Patent Issued for Systems and methods for dynamically generating optimal routes for vehicle operation management (USPTO 11466997): State Fram Mutual Automobile Insurance Company

2022 OCT 28 (NewsRx) -- By a News Reporter-Staff News Editor at Insurance Daily News -- A patent by the inventors Brannan, Joseph Robert (Bloomington, IL, US), Gross, Ryan Michael (Normal, IL, US), Williams, Aaron (Congerville, IL, US), filed on August 19, 2019, was published online on October 11, 2022, according to news reporting originating from Alexandria, Virginia, by NewsRx correspondents.

Patent number 11466997 is assigned to State Fram Mutual Automobile Insurance Company (Bloomington, Illinois, United States).

The following quote was obtained by the news editors from the background information supplied by the inventors: “It is well known to use vehicles for delivery of cargo, including persons and items. Newer methods of transporting such cargo are being implemented, such as ride-sharing and businesses contracting with third parties for package delivery. However, current systems require users to pick and choose discrete jobs. For example, a driver for a ride-share service seeks individual persons (or groups thereof) to provide rides to. Likewise, third-party delivery contractors accept individual delivery jobs. Current systems do not provide users with any strategies for maximizing revenue. Accordingly, it is left up to users to attempt to maximize their revenue, time, and/or other resources as they choose individual jobs or tasks. Moreover, many known systems may limit or place restrictions on concurrent jobs, such that users accept consecutive jobs and may be deprived of the advantages (in time and revenue) of concurrent jobs.”
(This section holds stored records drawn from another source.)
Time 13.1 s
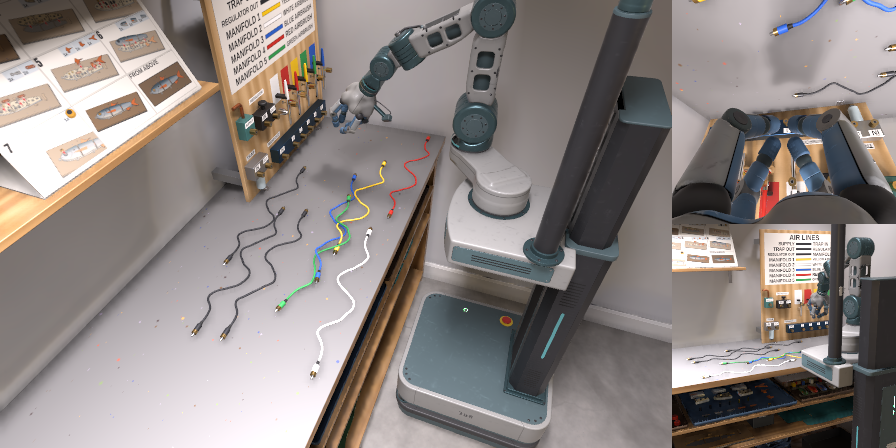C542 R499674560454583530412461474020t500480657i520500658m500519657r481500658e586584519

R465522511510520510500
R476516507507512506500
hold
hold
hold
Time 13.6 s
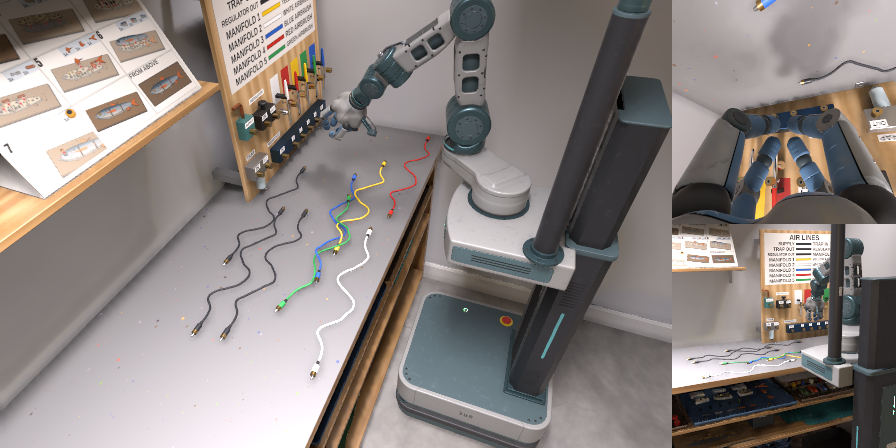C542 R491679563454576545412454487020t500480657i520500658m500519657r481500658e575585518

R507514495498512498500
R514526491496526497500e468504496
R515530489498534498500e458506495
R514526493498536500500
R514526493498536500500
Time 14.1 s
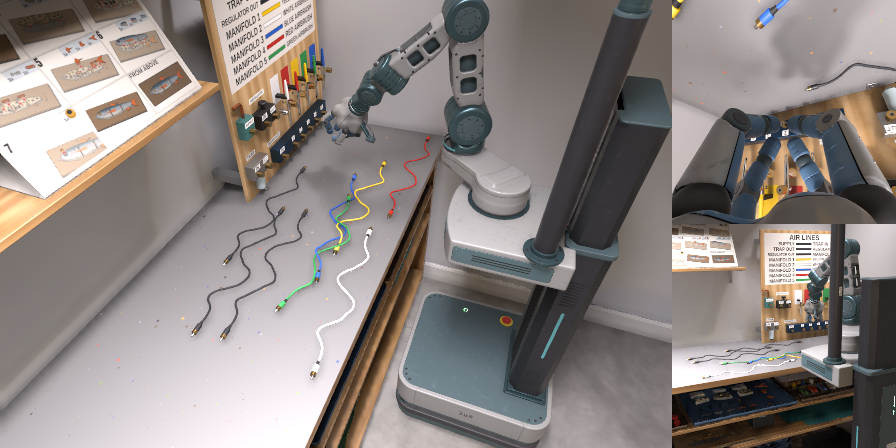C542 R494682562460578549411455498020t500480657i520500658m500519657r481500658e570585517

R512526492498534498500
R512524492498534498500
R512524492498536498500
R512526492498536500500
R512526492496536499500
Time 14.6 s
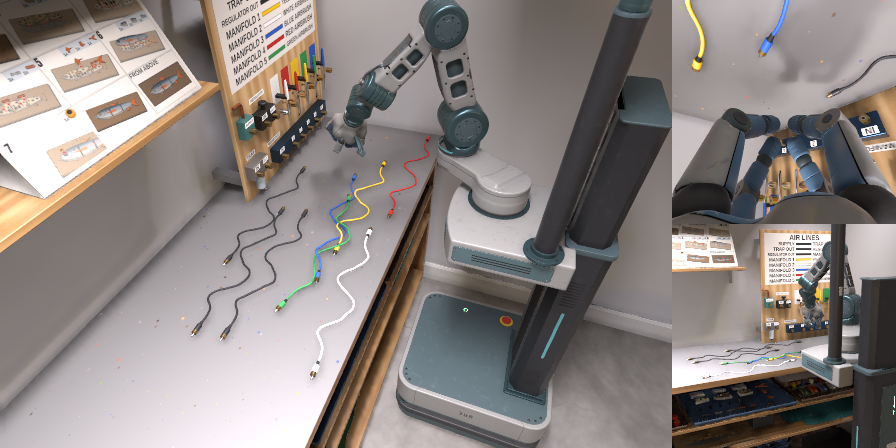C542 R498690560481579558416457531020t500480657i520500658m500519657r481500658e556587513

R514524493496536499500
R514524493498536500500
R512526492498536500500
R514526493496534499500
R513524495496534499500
In addition to the background information obtained for this patent, NewsRx journalists also obtained the inventors’ summary information for this patent: “The present embodiments may relate to, inter alia, systems and methods for optimizing delivery routing for a plurality of vehicles. Vehicle users (e.g., owners, lessors, fleet managers, etc.) may register with a vehicle routing system to receive vehicle routing services therefrom. The vehicle users may submit “definitions” of their vehicle that describe how they want their vehicle to be used (e.g., the times and locations that the vehicle is available to make deliveries). The vehicle routing system may receive a plurality of tasks (e.g., delivering cargo including person(s) and/or object(s)) to be completed, and may analyze the vehicle definitions and the plurality of tasks to generate an optimal route for each vehicle that maximizes the vehicle’s profit generation. In the exemplary embodiment, the vehicle routing system may include artificial intelligence and/or deep learning functionality to generate the optimal routes.
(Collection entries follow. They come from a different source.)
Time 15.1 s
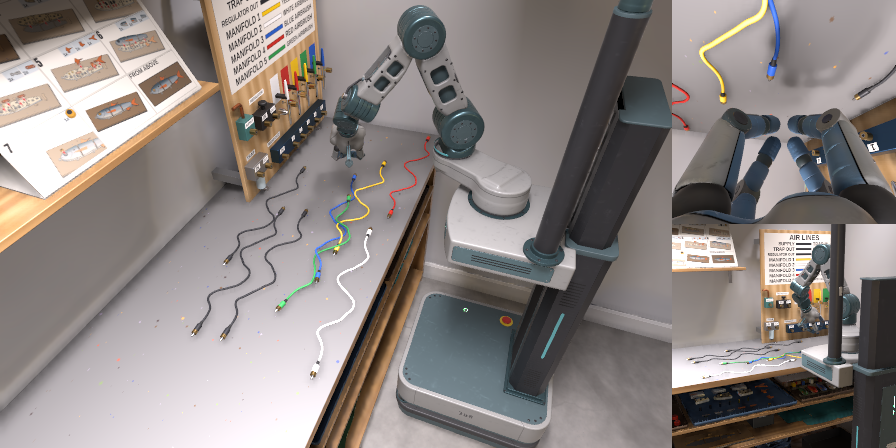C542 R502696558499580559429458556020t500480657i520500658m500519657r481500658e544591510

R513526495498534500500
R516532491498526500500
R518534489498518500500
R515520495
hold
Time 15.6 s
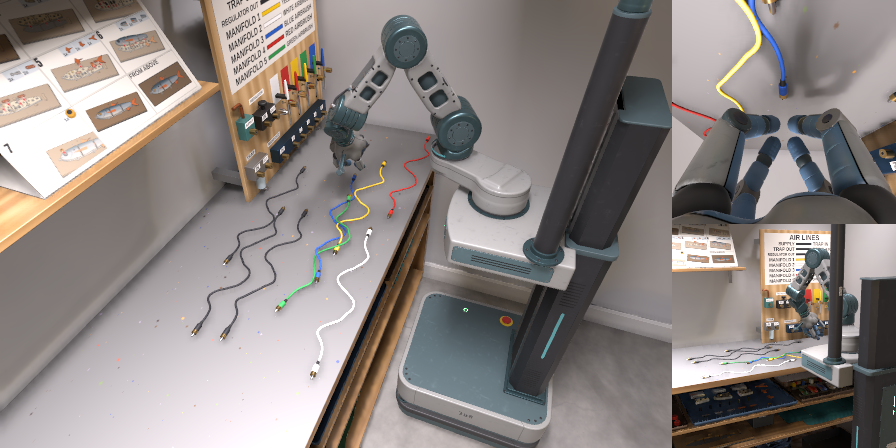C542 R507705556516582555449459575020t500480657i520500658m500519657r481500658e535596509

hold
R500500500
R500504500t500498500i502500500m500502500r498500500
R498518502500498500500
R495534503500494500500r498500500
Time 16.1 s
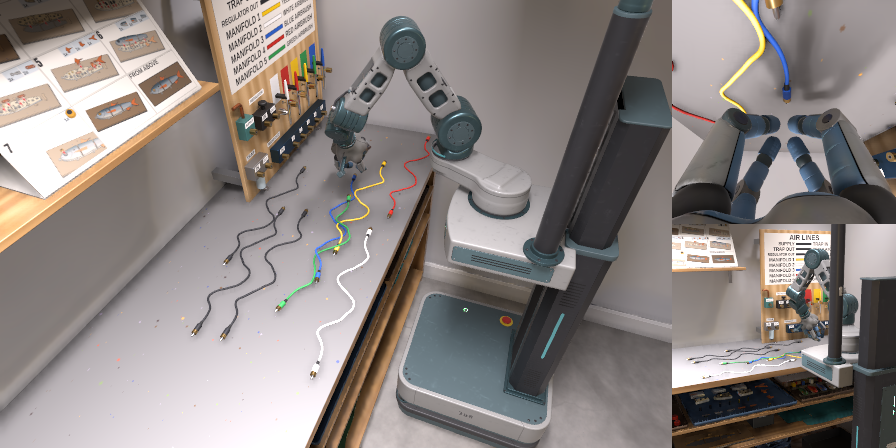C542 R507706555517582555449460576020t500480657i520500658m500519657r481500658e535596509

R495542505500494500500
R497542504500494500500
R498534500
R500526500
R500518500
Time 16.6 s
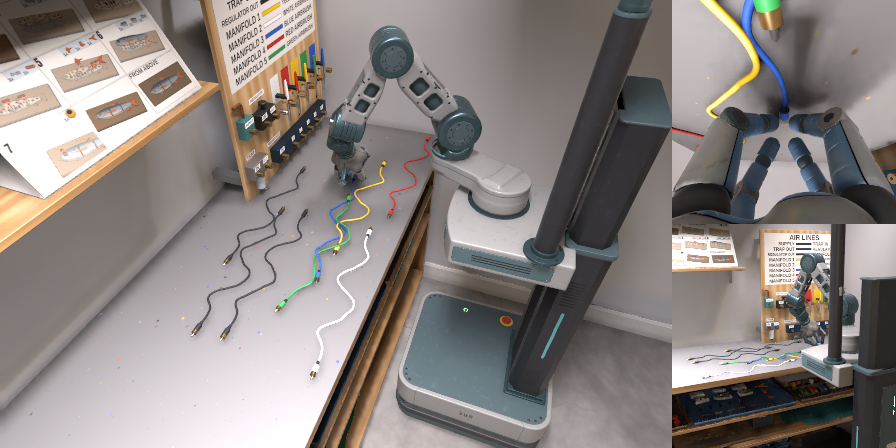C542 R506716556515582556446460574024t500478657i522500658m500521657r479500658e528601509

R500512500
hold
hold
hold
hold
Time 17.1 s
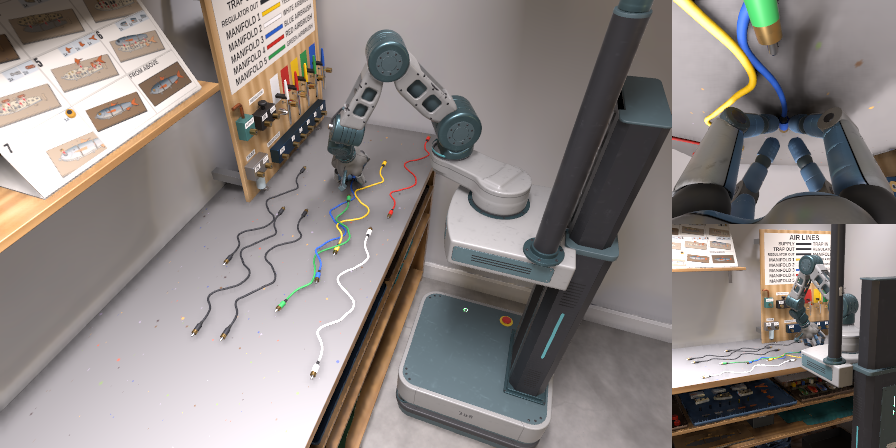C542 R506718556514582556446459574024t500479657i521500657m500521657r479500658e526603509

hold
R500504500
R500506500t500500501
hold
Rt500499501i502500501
“In addition, the vehicle routing system may collect and process sensor data from the plurality of vehicles, as the vehicle operate according the optimal routes (e.g., performing delivery tasks). The sensor data may characterize use/performance of the vehicle, an ambient environment around the vehicle (e.g., weather, traffic), local infrastructure, and more. The vehicle routing system may process the sensor data (e.g., using the artificial intelligence and/or deep learning functionality) to generate vehicle analytics for each vehicle, identify trends, update optimal routes, and/or make recommendations.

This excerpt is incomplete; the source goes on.